The book consists of three sections, and an epilogue. The first section discusses the events leading up to the war, the second section looks at the war from a military perspective, and the third section examines the post-war negotiations and settlements.

== Reception ==
The China Review International described Paine's arguments as "well-constructed, researched and argued", and recommended the book for "anyone with an interest in the events and region in which the Sino-Japanese war took place and especially for those with a professional interest in the topic." However, they noted that the book claims that the Guangxu Emperor died the day after Empress Dowager Cixi, which they suggested was inaccurate, as it is contrary to most accounts, who say that the emperor died one day before Cixi.

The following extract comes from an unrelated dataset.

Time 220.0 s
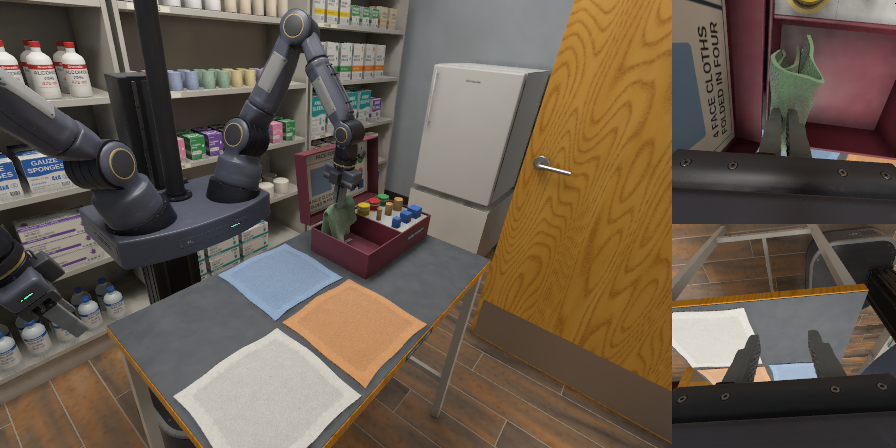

The International History Review called The Sino-Japanese War of 1894–1895 "an important book that delights and informs", giving particular praise to the book for bringing attention to the Chinese concept of face (guanxi), something which previous authors had neglected, and went on to suggest that Paine "ends the shortage of books on this pivotal war". This was seconded by The Journal of Military History who praised Paine's "multi-faceted approach to true international history", saying that she had exhausted all of the English-language sources on the subject, and that "In responding to Marius B. Jansen's call for a thorough historical treatment of one of the yawning gaps in East Asian history, Paine's history of the Sino-Japanese War of 1894–95 succeeds admirably."